Prologo - Il Death Note

*\* Mm... Non mi picchiate!
ù.ù Ecco, dopo il mio sclero-urletto vi spiego un po' da dove esce questa storia: è colpa di Elie. Sìsì. Aveva scritto una storia, tempo fa, che oggi mi ha fatto leggere. E io l'ho costretta ad accettarmi come partner e scriverla con me. XD
La riscriveremo da capo.
Poi... *.* Ci ispireremo a DN! [Death Note per i profani]
Ovviamente, la storia sarà diversa. ù.ù Ma... Leggete, vah. XD E commentate, se volete il prossimo capitolo! XD (Se non si fosse capito, sono quella matta di Roro XD). */*

 

“In piedi. Saluto!”.

Sollevai appena gli occhi dal quaderno consumato, continuando a giocherellare con una penna che avevo rinvenuto nei meandri del mio astuccio, nascosta da un evidenziatore che non avevo mai usato e una gomma da cancellare nuova di zecca.
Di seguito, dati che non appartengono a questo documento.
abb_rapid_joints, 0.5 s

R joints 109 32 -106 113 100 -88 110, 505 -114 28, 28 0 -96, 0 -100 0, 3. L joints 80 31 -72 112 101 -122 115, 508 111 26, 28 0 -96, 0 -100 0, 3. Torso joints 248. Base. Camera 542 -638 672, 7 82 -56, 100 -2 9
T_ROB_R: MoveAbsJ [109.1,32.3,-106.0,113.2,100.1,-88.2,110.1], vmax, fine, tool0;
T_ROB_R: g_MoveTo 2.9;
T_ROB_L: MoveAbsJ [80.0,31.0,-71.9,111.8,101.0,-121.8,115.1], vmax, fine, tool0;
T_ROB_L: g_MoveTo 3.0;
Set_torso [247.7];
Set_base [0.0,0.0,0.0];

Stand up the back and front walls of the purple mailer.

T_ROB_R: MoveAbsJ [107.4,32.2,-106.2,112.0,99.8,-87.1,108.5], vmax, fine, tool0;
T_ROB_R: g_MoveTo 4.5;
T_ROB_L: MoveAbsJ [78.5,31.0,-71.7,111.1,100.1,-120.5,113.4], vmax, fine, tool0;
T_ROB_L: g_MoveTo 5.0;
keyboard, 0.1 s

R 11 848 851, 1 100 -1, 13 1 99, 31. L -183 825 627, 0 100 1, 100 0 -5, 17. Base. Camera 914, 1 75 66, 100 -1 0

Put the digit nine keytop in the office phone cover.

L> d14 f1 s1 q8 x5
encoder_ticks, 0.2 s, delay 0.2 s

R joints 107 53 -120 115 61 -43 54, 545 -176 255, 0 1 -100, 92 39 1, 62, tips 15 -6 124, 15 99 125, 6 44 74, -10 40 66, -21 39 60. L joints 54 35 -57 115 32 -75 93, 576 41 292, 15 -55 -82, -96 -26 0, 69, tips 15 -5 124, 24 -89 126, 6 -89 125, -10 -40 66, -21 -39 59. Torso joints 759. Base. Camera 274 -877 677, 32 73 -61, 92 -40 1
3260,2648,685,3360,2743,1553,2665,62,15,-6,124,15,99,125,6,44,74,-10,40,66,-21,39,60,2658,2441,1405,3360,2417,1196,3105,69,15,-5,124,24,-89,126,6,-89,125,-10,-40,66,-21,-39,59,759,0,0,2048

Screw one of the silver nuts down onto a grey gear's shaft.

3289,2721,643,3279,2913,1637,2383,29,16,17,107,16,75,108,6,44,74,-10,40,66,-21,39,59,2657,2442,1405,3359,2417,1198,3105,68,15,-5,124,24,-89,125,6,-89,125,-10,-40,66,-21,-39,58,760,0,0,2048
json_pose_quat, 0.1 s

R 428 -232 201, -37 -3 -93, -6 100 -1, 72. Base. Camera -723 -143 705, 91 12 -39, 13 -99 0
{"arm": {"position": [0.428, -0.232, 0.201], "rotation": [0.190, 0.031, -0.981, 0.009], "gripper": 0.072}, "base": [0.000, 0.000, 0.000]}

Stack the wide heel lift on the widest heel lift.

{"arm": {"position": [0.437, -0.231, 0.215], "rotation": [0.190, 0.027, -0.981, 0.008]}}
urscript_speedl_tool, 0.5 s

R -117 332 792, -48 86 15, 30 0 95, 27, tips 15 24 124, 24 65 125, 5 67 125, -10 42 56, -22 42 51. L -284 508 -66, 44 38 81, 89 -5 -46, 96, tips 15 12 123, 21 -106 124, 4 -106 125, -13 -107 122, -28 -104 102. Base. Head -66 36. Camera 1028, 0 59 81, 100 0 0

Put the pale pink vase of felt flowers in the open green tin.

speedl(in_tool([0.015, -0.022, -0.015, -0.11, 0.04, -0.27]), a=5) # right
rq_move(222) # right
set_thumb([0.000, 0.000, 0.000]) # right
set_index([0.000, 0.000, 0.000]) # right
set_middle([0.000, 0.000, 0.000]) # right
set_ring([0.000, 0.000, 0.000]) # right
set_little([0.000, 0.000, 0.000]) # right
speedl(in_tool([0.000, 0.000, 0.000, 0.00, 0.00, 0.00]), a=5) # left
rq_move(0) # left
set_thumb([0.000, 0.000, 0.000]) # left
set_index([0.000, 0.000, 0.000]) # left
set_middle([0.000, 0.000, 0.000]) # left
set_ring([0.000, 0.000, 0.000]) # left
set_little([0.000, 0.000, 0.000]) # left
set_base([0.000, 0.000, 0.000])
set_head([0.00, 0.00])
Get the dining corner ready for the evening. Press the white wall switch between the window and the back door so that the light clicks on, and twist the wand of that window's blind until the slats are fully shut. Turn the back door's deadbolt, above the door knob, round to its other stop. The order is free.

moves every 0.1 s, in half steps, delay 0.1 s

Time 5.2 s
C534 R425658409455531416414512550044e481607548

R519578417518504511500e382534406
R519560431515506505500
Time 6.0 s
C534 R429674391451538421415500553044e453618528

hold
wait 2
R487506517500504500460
Facevo il minimo indispensabile, a scuola, con risultati ugualmente ottimi.

E mi annoiavo comunque.

“Kagome, c’è Koga alla porta”, mi avvisò una mia compagna di classe – bassa, e piuttosto tarchiata –, indicandomi l’avvenente youkai che mi attendeva accanto all’ingresso. Il suo sguardo era curioso, e si aspettava di vedermi saltellare di gioia, alla notizia che il mio nuovo ragazzo – o, perlomeno, quello che si professava tale – aveva deciso di lasciare la sua classe per raggiungere me, una primina.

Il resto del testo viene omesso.